Cosy games that take some of the most mundane and monotonous jobs and “cosy them up” are an interesting breed. They have to straddle the balance of being interesting, whilst not feeling like the player is completing chores. Ship, Inc. is a packaging game that has rounded edges, a wandering cat, and a lot of parcels to pack for hundreds of customers. Can you make the hell of working at a not-Amazon warehouse cosy? It’s debatable…

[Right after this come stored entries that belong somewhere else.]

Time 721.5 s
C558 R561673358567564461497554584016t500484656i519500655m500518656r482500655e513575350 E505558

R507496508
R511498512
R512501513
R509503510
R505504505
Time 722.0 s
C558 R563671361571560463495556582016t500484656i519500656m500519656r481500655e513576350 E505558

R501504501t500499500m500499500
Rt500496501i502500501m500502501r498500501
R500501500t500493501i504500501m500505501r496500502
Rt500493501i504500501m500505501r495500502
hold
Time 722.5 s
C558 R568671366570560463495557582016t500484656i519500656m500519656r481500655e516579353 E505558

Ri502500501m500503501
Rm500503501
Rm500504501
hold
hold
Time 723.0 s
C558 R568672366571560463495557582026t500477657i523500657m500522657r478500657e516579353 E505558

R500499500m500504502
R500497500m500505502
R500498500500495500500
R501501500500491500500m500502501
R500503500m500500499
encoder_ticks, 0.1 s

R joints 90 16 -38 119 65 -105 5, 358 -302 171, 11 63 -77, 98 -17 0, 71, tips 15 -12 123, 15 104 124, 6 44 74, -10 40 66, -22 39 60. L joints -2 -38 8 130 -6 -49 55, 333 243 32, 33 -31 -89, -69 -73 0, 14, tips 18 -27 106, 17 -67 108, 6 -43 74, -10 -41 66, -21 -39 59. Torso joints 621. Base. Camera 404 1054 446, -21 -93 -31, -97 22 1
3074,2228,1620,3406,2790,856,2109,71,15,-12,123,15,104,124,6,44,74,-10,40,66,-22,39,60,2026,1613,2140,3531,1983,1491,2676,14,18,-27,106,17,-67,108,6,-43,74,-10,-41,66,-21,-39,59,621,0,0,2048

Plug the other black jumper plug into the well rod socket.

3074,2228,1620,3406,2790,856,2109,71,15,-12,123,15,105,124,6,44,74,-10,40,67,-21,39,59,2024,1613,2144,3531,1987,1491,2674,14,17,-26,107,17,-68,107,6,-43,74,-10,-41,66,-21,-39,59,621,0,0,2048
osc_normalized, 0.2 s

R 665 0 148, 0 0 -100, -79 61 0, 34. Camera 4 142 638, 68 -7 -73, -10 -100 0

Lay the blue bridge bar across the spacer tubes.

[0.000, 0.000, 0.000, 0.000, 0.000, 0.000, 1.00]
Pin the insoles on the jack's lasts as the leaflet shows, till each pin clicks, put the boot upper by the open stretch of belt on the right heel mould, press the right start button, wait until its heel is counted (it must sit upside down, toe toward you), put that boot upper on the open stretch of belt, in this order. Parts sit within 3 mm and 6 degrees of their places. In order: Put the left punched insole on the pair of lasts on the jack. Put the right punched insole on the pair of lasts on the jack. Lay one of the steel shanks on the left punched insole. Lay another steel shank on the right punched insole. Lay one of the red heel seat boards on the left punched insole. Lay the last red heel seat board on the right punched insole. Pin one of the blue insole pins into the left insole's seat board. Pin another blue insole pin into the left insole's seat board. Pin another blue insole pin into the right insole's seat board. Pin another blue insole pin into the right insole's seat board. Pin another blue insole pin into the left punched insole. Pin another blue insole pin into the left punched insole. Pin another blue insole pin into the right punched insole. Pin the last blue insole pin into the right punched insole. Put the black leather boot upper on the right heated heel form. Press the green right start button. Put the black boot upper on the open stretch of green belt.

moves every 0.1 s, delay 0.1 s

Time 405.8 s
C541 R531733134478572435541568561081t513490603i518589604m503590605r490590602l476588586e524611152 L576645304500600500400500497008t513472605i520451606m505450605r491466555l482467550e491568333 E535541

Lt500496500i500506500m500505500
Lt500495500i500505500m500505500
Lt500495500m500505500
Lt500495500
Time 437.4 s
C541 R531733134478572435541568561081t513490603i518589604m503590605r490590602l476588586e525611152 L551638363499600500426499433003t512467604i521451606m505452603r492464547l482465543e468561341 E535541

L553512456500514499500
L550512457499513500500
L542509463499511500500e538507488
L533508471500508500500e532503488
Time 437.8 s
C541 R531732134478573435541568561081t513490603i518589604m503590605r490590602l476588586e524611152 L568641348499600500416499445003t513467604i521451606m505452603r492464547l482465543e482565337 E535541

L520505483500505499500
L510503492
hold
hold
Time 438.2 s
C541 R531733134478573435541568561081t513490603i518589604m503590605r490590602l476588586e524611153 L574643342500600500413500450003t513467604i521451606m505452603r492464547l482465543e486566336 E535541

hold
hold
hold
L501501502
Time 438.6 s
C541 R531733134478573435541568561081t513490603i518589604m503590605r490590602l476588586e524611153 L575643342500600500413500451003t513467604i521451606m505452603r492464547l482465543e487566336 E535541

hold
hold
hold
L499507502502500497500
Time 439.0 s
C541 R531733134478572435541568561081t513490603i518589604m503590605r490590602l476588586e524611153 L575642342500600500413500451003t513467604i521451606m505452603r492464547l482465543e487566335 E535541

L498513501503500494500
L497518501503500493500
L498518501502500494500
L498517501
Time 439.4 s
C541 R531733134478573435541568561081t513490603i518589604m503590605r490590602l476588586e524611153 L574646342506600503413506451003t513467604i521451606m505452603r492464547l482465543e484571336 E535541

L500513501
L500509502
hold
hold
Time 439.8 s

At the beginning, you’ll have access to a few companies as distributors, and they’ll send you customer orders to pack in a suitably sized box, with peanuts included. You’ll then seal the box with tape, pop an address number sticker on it and send it on its way. As you earn money and start to unlock more contracts and level them up, you’ll gain access to more types of products to pack. Fragile products, like glass vases, require bubble wrap and a fragile sticker. Batteries need a chemical sticker. Other items need a keep dry sticker, and there are even radioactive items to pack. Get the right products in the box, with the right stickers on the first try and you’ll earn a decent commission. Wrong products will mean you’ll need to rip the box open to repack and resticker it. Forgetting bubble wrap or a hazard sticker will result in financial penalties. To mix things up, some orders have a rush job time limit for a monetary bonus, and others are gifts and require a gift card. Occasionally, you may also get a fraudulent order to report to the police for a reward. Sometimes items arrive dirty or broken, and you’ll need to give them a quick scrub with your mouse or put them back together as a 5-piece jigsaw.
Whatever you are packing, the mechanics stay the same, and this is where my main niggle with Ship, Inc. comes into play. The game lets you overlap some products, but not others, and often shows the player what packing is valid or not by fading out items that won’t fit. The problem is that this visual cue is incorrect about 50% of the time. When trying to pack items into the most economical box (as bigger boxes cost you more) you’ll spend ages fiddling around with seemingly valid moves that the game doesn’t like. Sometimes it’ll reorientate products to say “this might work” and then it still doesn’t. Playing for efficiency is quite frustrating, and after the first 2 hours, I gave up that approach altogether. Instead, I just ordered big boxes and used them for 80% of all orders. It was less cost-efficient, but my mental health was much improved. This may sound like I am harping on about a single control issue, but Ship, Inc’s gameplay involves doing this move 90% of the time. It should be the most watertight part of the game and interaction design, and it is not working as intended.

The goal of the game is to earn $100,000 to buy your house, and so long as you don’t make lots of mistakes, it is quite difficult to lose in the original game mode. There is a hardcore mode that adds in timers and heavy penalties, but I didn’t spend long with that mode because of the control issues previously mentioned. Alongside saving to buy your home, you can upgrade your inventory of boxes, peanuts, packing mats, and tape colours. You can also get a pet bed to stop the annoying cat from hogging a random box. All of these customisations are nice, but where I wanted more variety was in the products I was shipping. There are some funny special orders, but they occur very infrequently. There is a lack of awkwardly shaped objects to deal with, or consideration given to not pack radioactive objects with groceries. With more variety or special conditions, the monotonous gameplay would have sparkled a bit more. It isn’t terrible by any stretch, but by the time I bought my house, I didn’t want to continue much beyond that.
Ship, Inc. tries to make a fundamentally monotonous task cosy, and it succeeds to a point. Sadly, it is also quite fiddly to achieve the right outcome with its miscommunications around legal moves. I feel like a patch or two could really make this game sparkle, and there are hints of future updates coming to the game within the menus themselves. I’ll wait to see if those updates arrive, and if they do, see if they improve the fiddly control issue.